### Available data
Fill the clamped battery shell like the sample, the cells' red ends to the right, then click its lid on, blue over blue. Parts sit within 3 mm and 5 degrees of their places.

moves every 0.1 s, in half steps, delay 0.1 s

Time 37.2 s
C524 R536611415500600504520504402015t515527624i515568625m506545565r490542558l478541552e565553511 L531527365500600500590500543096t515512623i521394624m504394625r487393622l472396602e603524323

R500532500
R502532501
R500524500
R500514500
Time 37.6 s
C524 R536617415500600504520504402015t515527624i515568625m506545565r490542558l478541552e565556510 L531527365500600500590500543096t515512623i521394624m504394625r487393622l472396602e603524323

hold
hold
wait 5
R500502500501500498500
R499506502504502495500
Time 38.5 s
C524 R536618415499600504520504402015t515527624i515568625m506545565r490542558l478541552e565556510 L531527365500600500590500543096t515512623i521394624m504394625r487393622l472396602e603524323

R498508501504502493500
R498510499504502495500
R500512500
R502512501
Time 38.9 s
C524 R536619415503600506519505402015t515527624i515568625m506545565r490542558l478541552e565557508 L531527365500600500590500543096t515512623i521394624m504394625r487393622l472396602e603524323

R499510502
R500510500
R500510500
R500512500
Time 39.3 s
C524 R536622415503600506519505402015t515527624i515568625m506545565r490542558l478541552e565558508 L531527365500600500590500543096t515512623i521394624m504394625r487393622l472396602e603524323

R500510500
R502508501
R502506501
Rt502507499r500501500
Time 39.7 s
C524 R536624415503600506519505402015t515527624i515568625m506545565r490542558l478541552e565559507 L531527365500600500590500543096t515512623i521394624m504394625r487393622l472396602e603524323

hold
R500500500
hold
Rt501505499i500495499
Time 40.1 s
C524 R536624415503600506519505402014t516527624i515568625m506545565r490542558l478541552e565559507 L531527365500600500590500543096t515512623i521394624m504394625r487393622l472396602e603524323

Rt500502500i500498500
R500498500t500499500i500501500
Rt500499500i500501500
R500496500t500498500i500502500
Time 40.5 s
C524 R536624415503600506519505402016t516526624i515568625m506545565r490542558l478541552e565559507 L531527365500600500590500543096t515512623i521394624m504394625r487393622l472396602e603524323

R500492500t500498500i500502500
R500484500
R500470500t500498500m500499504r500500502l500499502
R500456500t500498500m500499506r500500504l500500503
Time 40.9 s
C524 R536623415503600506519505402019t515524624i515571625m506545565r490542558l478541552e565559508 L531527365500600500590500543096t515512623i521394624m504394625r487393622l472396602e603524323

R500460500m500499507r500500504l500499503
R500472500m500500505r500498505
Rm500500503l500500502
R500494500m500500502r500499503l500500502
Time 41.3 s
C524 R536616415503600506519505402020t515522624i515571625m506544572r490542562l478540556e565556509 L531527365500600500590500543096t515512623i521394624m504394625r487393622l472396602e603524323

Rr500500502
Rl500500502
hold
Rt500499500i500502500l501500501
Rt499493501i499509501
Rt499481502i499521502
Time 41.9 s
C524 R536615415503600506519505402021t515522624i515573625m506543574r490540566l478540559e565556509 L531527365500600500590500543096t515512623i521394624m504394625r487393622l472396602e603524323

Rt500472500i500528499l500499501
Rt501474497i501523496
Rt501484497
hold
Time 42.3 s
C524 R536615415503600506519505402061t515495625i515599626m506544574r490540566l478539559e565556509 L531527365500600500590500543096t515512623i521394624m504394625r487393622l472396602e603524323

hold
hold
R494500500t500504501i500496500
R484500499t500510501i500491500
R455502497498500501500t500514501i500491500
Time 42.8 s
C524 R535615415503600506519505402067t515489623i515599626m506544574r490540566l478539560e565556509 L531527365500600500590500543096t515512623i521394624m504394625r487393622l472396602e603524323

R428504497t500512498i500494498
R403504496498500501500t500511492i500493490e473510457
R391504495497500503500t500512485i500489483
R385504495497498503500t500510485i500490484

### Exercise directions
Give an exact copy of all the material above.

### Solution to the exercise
Fill the clamped battery shell like the sample, the cells' red ends to the right, then click its lid on, blue over blue. Parts sit within 3 mm and 5 degrees of their places.

moves every 0.1 s, in half steps, delay 0.1 s

Time 37.2 s
C524 R536611415500600504520504402015t515527624i515568625m506545565r490542558l478541552e565553511 L531527365500600500590500543096t515512623i521394624m504394625r487393622l472396602e603524323

R500532500
R502532501
R500524500
R500514500
Time 37.6 s
C524 R536617415500600504520504402015t515527624i515568625m506545565r490542558l478541552e565556510 L531527365500600500590500543096t515512623i521394624m504394625r487393622l472396602e603524323

hold
hold
wait 5
R500502500501500498500
R499506502504502495500
Time 38.5 s
C524 R536618415499600504520504402015t515527624i515568625m506545565r490542558l478541552e565556510 L531527365500600500590500543096t515512623i521394624m504394625r487393622l472396602e603524323

R498508501504502493500
R498510499504502495500
R500512500
R502512501
Time 38.9 s
C524 R536619415503600506519505402015t515527624i515568625m506545565r490542558l478541552e565557508 L531527365500600500590500543096t515512623i521394624m504394625r487393622l472396602e603524323

R499510502
R500510500
R500510500
R500512500
Time 39.3 s
C524 R536622415503600506519505402015t515527624i515568625m506545565r490542558l478541552e565558508 L531527365500600500590500543096t515512623i521394624m504394625r487393622l472396602e603524323

R500510500
R502508501
R502506501
Rt502507499r500501500
Time 39.7 s
C524 R536624415503600506519505402015t515527624i515568625m506545565r490542558l478541552e565559507 L531527365500600500590500543096t515512623i521394624m504394625r487393622l472396602e603524323

hold
R500500500
hold
Rt501505499i500495499
Time 40.1 s
C524 R536624415503600506519505402014t516527624i515568625m506545565r490542558l478541552e565559507 L531527365500600500590500543096t515512623i521394624m504394625r487393622l472396602e603524323

Rt500502500i500498500
R500498500t500499500i500501500
Rt500499500i500501500
R500496500t500498500i500502500
Time 40.5 s
C524 R536624415503600506519505402016t516526624i515568625m506545565r490542558l478541552e565559507 L531527365500600500590500543096t515512623i521394624m504394625r487393622l472396602e603524323

R500492500t500498500i500502500
R500484500
R500470500t500498500m500499504r500500502l500499502
R500456500t500498500m500499506r500500504l500500503
Time 40.9 s
C524 R536623415503600506519505402019t515524624i515571625m506545565r490542558l478541552e565559508 L531527365500600500590500543096t515512623i521394624m504394625r487393622l472396602e603524323

R500460500m500499507r500500504l500499503
R500472500m500500505r500498505
Rm500500503l500500502
R500494500m500500502r500499503l500500502
Time 41.3 s
C524 R536616415503600506519505402020t515522624i515571625m506544572r490542562l478540556e565556509 L531527365500600500590500543096t515512623i521394624m504394625r487393622l472396602e603524323

Rr500500502
Rl500500502
hold
Rt500499500i500502500l501500501
Rt499493501i499509501
Rt499481502i499521502
Time 41.9 s
C524 R536615415503600506519505402021t515522624i515573625m506543574r490540566l478540559e565556509 L531527365500600500590500543096t515512623i521394624m504394625r487393622l472396602e603524323

Rt500472500i500528499l500499501
Rt501474497i501523496
Rt501484497
hold
Time 42.3 s
C524 R536615415503600506519505402061t515495625i515599626m506544574r490540566l478539559e565556509 L531527365500600500590500543096t515512623i521394624m504394625r487393622l472396602e603524323

hold
hold
R494500500t500504501i500496500
R484500499t500510501i500491500
R455502497498500501500t500514501i500491500
Time 42.8 s
C524 R535615415503600506519505402067t515489623i515599626m506544574r490540566l478539560e565556509 L531527365500600500590500543096t515512623i521394624m504394625r487393622l472396602e603524323

R428504497t500512498i500494498
R403504496498500501500t500511492i500493490e473510457
R391504495497500503500t500512485i500489483
R385504495497498503500t500510485i500490484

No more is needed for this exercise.